C’est une histoire qui évoque la science fiction. Deux soeurs siamoises, nées reliées par la tête, et partageant initialement le même cerveau, ont été séparées avec succès. Un an et demie après l’opération, le New England Journal of Medicine rapporte qu’Erin et Abby Delaney vont bien, dépassant même toutes les attentes.
"Erin rampe partout et profite de sa liberté retrouvée..." raconte leur maman, et "sa sœur Abby commence à s'asseoir toute seule. Nous sommes si reconnaissants, nous nous sentons si bénis d'être leurs parents et de les voir grandir et s'épanouir".
Leurs tissus cérébraux avaient complétement fusionné
Pourtant, l’avenir de ces siamoises craniopagus était sombre à leur naissance. La séparation était notamment compliquée par le fait que leurs tissus cérébraux avaient complétement fusionné pendant la grossesse. Ainsi, les sœurs avaient en commun le sinus sagittal supérieur, c’est-à-dire le gros vaisseau qui transporte le sang du cerveau vers cœur.
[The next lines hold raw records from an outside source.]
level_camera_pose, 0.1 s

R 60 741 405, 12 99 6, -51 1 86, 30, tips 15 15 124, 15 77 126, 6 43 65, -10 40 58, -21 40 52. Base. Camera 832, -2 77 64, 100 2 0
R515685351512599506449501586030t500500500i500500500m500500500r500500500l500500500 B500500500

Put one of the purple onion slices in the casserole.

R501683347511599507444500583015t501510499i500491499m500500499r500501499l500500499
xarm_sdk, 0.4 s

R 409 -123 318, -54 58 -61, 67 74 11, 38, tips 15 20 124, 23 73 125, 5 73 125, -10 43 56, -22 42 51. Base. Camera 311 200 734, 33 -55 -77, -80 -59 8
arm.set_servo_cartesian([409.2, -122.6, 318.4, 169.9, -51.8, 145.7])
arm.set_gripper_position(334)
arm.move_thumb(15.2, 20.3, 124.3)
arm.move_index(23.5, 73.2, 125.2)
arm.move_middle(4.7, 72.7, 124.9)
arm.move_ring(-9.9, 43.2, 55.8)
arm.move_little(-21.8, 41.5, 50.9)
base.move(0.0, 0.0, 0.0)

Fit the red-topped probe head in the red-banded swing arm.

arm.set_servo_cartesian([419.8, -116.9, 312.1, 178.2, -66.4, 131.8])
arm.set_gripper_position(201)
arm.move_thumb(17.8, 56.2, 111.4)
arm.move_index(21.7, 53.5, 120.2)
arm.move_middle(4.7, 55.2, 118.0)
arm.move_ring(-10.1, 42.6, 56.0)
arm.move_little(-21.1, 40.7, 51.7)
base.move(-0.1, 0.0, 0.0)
Avant l’opération, les médecins ont donc d’abord commencé à séparer leur cerveau progressivement, les éloignant l’un de l’autre, millimètre par millimètre, grâce à de nouvelles technologies médicales complexes.
"Les nourrissons atteints de cette malformation guérissent plus vite si ils sont jeunes au moment de la séparation, en raison de la plasticité et des pouvoirs régénérateurs du jeune cerveau", explique le neurochirurgien Gregory Heuer, qui a dirigé l’opération avec Jesse Taylor et une équipe multidisciplinaire de 30 personnes. "Cependant, nous devions équilibrer cet avantage par rapport aux risques d'une chirurgie majeure chez les nourrissons, surtout dans un état aussi complexe et extrêmement rare", raconte-t-il.
Les petites filles se rétablissent
En juin 2017, les médecins décident de passer à l’acte. Les petites ont 10 mois, et leur chirurgie durera 11 heures, faisant la une des médias dans le monde entier. L'équipe a notamment utilisé un système de navigation assisté par ordinateur pour cartographier les vaisseaux sanguins interconnectés, en particulier le sinus sagittal, qui a dû être soigneusement divisé pour qu’une partie aille à chaque enfant. "Après cette chirurgie longue et compliquée, ces petites filles se rétablissent, se développent et grandissent. Nous sommes honorés d'avoir contribué à la réalisation de ce projet", se félicite Jesse Taylor, même si un suivi médical lourd est toujours nécessaire.
Aujourd’hui agées de deux ans et demi, les siamoises auront besoin d'un implant synthétique à l'âge de quatre ou cinq ans pour couvrir les ouvertures du crâne qu'a exigé la chirurgie de séparation. Les cas de jumeaux craniopagus sont extrèmement rares, se produisant environ six fois sur 10 millions de naissances.